BOSTON (AP) - The U.S. Department of Justice has asked a federal judge to order Harvard University and two men accused of mismanaging an economic reform program in Russia to repay the government $102 million.
The government sued two years ago, alleging that staff of the now-defunct Harvard Institute for International Development had invested in companies directly affected by advice they gave the Russian government as part of a U.S.-backed program to help Russia's transition to capitalism.
After settlement talks broke down, the Justice Department filed papers in federal court Wednesday asking U.S. District Judge Douglas Woodlock to decide the case without going to trial. Harvard lawyers also have requested a quick ruling.
The allegations focus on Andrei Shleifer, an economics professor at Harvard, and Jonathan Hay, Shleifer's former deputy at the Harvard Institute for International Development.

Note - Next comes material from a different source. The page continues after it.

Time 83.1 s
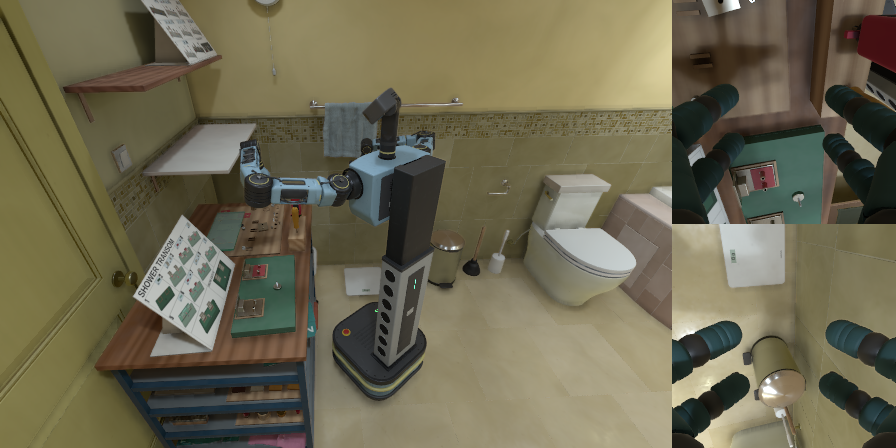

Federal prosecutors say the two men ignored signed agreements and basic ethics when they invested hundreds of thousands of dollars in companies affected by the advice they were giving. The Harvard institute had received $40 million in federal funds to advise Russia on privatization, capital markets and legal reform after the fall of the Soviet Union in 1991.
Lawyers for Harvard say personal investments by the institute's staff did not violate the university's agreements with the U.S. government.
Harvard spokesman Joe Wrinn said the university views the government's allegations ``as overreaching and without legal merit.''
Both Shleifer and Hay were removed from the Russia program in 1997, and the institute was disbanded in 2000.
According to court documents, Shleifer in 1994 invested about $464,000 in Russian oil companies, equities, and government securities. Hay allegedly invested $20,000 in a mutual fund that invested in Russian equities, and also wrote Shleifer a check for $66,000 for other Russian investments. Hay was dismissed by the school.